As the paper notes in the introduction, "volatile" is heavily used in embedded software where synchronization primitives like kernel's spinlocks aren't readily available.
The "buffer_ready" in the paper is a very good example that I have seen many times in the real world. If anyone can share the "better solution" that avoids "volatile" (and works on a bare-bone ARM microcontroller for example), I would love to see it.
The solution to this problem is a memory barrier. The short version of such a barrier is: Define a class of transactions (e.g. memory writes). Then all transactions before the barrier must conclude before any transaction after the barrier starts. But this doesn't give you any guarantee about transactions of other types.
I haven't programmed ARM myself and there are different ARMs, but as far as I understand (inspired by post from cnvogel), on most CPU's even non-ARM ones, you need to use intrinsics like these which exist on ARM:
As far as I understand, volatile doesn't give you the needed "barrier" semantics (what is not allowed to happen before or after, on the deep hardware level) if the code with "volatile" works, it can be just an accident.
I don't know the details for ARM, but generally, microcontroller type CPUs don't do any reordering, so no need to prevent it with barriers. And if you do use volatile correctly (and the compiler is not broken), you don't need compiler barriers either. You also might not need any CPU barriers when the cache controller is configured to treat certain regions of the address space as uncacheable (which might be used for MMIO regions).
Modern high-performance ARM cores such as the Cortex-A15 do plenty of reordering. Even when using strongly ordered memory mappings, you still need barriers to prevent reordering between normal and strongly ordered accesses. No amount of volatile will help with this.

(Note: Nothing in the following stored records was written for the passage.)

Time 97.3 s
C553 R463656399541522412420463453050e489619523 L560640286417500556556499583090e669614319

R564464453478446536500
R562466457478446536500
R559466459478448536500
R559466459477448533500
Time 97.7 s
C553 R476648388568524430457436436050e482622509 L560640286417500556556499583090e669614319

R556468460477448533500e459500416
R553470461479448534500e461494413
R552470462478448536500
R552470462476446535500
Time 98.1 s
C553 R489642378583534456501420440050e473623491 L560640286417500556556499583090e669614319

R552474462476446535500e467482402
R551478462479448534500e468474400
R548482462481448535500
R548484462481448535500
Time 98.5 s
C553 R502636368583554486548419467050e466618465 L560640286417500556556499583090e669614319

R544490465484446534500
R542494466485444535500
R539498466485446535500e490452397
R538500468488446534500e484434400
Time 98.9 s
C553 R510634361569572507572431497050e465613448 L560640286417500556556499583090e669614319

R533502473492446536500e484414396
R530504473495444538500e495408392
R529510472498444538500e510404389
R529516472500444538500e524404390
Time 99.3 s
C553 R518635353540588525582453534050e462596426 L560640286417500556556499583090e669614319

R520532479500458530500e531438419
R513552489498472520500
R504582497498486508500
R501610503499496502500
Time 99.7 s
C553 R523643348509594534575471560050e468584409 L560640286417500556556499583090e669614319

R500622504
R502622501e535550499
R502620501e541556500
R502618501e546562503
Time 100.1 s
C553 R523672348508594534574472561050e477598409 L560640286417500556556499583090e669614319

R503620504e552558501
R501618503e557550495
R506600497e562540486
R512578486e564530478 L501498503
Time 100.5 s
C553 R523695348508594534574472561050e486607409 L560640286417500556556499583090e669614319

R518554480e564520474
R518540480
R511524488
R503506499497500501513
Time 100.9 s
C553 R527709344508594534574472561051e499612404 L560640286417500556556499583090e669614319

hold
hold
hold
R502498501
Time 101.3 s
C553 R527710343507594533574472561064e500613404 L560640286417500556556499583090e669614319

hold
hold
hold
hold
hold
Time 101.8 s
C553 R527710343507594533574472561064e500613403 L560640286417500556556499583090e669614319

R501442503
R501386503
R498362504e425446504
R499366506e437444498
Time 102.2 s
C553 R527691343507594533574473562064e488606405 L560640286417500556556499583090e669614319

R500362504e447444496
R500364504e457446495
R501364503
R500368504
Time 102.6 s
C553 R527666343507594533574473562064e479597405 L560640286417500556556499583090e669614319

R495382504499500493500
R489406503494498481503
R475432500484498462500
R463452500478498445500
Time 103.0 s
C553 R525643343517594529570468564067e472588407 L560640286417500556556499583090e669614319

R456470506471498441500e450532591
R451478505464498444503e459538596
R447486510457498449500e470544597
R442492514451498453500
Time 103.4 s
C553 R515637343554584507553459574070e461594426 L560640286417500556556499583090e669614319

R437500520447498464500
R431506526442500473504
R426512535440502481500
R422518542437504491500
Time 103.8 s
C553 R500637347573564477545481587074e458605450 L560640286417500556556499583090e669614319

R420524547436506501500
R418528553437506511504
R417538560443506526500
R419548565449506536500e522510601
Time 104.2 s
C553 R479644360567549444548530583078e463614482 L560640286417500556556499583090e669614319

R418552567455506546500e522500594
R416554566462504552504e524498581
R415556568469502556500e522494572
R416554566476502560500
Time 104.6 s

The parent's parent was talking about microcontroller class ARMs, though. Also, you don't necessarily have to order "normal" with regards to strongly ordered accesses. If it's only about ordering accesses to MMIO, it doesn't matter when some arithmetic result gets stored to RAM relative to those accesses, all that matters is that the hardware sees the register reads and writes in the right order. Ordering only matters for stuff that is shared in some way, for private data, the illusion of naive serial execution is guaranteed anyhow.
A common scenario is filling a data buffer in normal memory (cached or non-cached doesn't matter on ARM) before initiating a DMA operation by writing to a device register. In this situation, a barrier is required to prevent any of the normal writes being reordered around the DMA initiation which would then see stale data in the buffer.
Discussions about barriers (or volatile) are only meaningful in the context of related accesses, so explicitly mentioning this isn't really necessary.
I don't really get what you are trying to say. Sure, there are cases where you need barriers, both the CPU and the compiler kind, nobody denied that. Still, in low-end stuff, PIO and cache-free in-order execution still are well and alive, and volatile can be perfectly sufficient under such circumstances.
volatile is an antipattern. Don't use it. Don't encourage other people to use it. It is not a thing which should be used, by you. To use it would be wrong, because not using it is correct.
The ARMv7-M architecture (which the popular Cortex-M series microcontrollers implement) allows reordering as I described. Even if a Cortex-M3 probably doesn't ever do it, nobody is making any promises. If a particular behaviour is not documented, it is wrong to rely on it.
Been writing embedded software for decades. Volatile is certainly NOT the feature of choice. Atomic operations including memory barrier are far more commonly used.
Embedded programmers are paranoid. They check such things in the debugger (examine assembly code). Not the big issue the OP seems to think.
The "buffer_ready" example was given as an incorrect use, though, which won't necessarily work even in a standards-conforming compiler, because the semantics of volatile don't forbid reordering the loop (which has no volatile accesses) to go after the buffer_ready write.